Sunday, August 5, 2018

Adding 40-foot flat cars, Part 3

I began this thread with a description of parts of my fleet of flat cars, and the desire to add some 40-foot flat cars with fishbelly side sills. One example is the USRA flat car design, which I had in the form of a very nice kit by Red Caboose. (My assembly of this straightforward kit is not being described, only the changes or extensions I have made, relative to the kit directions.) Then I followed that first, introductory post with discussion of several additional considerations on prototype details. You can read that second post at this link: .
     Before I begin this post, let me address an interesting question I received, that deserves a response. How many of the issues I am raising with kits for this car, would be relevant in a ready-to-run version (currently about all there is)? Obviously the issue of inadequate weight is the same — and has the same solutions. Whether one wishes to address the various detail questions, especially brake gear, is an individual choice, but the same changes certainly could be made to the RTR models.
     An important point in any freight car assembly, including these Red Caboose flat cars, is how you intend to install trucks and couplers.

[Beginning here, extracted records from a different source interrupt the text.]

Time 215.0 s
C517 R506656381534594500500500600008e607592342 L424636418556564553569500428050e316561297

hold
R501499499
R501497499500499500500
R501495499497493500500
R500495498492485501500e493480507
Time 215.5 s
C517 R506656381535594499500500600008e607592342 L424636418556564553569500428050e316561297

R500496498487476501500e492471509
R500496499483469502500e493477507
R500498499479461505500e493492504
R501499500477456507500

I really prefer machine screws for truck attachment, instead of the self-tapping screws in the kit. and accordingly tapped the truck screw hole 2-56, using a “bottoming tap” to get threads nearly to the bottom of the hole. I also dislike (based on experience) coupler boxes with press-fit lids, as this kit provides. I used the kit’s self-tapping screws for this job, after drilling out the lids, but this is not a great solution. (Whenever I do find myself having to use a press-fit lid, I generally use a Kadee whisker coupler.) Here you can see the 3/16-inch brass 2-56 screws in the trucks.

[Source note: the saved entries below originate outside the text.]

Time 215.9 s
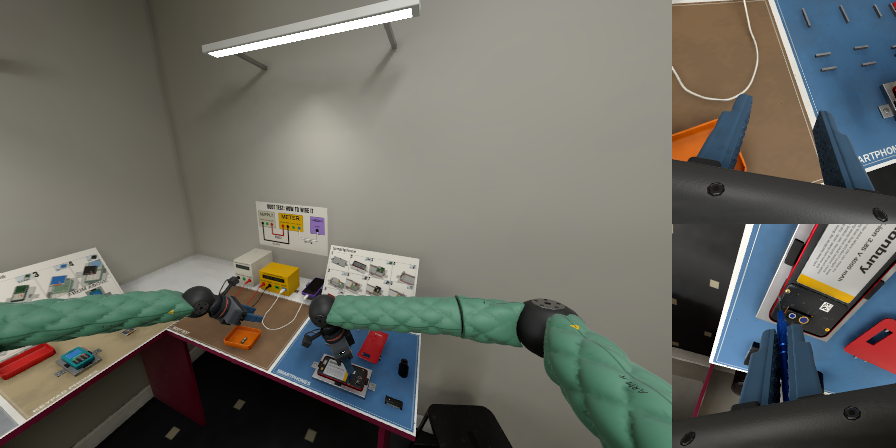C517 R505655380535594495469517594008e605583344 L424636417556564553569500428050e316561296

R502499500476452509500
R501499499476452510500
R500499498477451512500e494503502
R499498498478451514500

Personally, I do not run plastic wheels on my layout, so the wheelsets have been changed out to Kadee. These are not great fits with the kit truck frames and may be replaced with Reboxx.
     One point I should make before continuing is that Red Caboose, like so many manufacturers, has not only decorated this kit for actual owners of the USRA 42-foot design, but has added a whole bunch of popular railroads which never owned this car. That’s okay, it is just the reality of commercial products, but one should always check appropriate sources to know whether a particular railroad really did buy these cars. The best source I know of is a comprehensive article by Richard Hendrickson and published in Railmodel Journal (“USRA-Design 42-foot Flat Cars,” Vol. 8, No. 8, pp. 53–59, January 1997). The article includes an extensive roster of roads that owned these cars, as well as cars very close to the USRA design.
     One railroad for which Red Caboose decorated kits is Southern Pacific. But SP most certainly did not own any cars close to this USRA design. Accordingly any of the Red Caboose SP-decorated kits is just plain bogus. I bought one, mainly to save someone else from perhaps believing it was an accurate kit, and I will be repainting part or all of the sides. Here is how it looks, in stock form:

As I said, not close at all. And this car number,  42718, would actually be a member of Class F-50-9, a design which had straight side sills:

This actual car class is very accurately modeled by the Owl Mountain kit, cited in the first post in this thread. Obviously it is not remotely like the Red Caboose model. Well, that’s a little strong. After all, it is about 40 feet long.
     The Red Caboose car is also lettered as Class F-50-4, of class of not at all the same appearance, and an entirely different number series to boot. So this lettering is totally imaginary. Like I said, understandable as a commercial strategy, but no connection to prototype modeling.
     I simply painted out the Southern Pacific road name and number, and other SP specifics, such as the class identification. Then, as I mentioned in Part 2, I chose to letter the car for Chicago & North Western, a road that owned 1200 or so of these cars. I had some old Champ decal road name sets on hand, and chose a car number from the 1925-built series of 500 CNW cars, numbers 41501–42499 (odd numbers only). Here’s my ex-SP model, prior to weathering the deck.

Note that I have added a brass (Precision Scale) brake wheel, soldered to brass wire, to make a durable vertical-staff handbrake.
     Last came weathering. I have expounded elsewhere about flat car deck weathering, and that discussion will provide background if you like (that post is at: ). I used the same method here. One point to recognize: many prototype photos show that although flat car decks were not painted, the deck edges often did get painted when cars were repainted. So feel free to leave the kit paint on the plank ends above the car side. The two cars with decks weathered are shown below.

     At this point, reweigh and repack data need to be added, but there is nothing noteworthy about those well-documented details, so I will leave the project here. I now have the two additional flat cars I wanted, to diversify further my fleet of flat cars.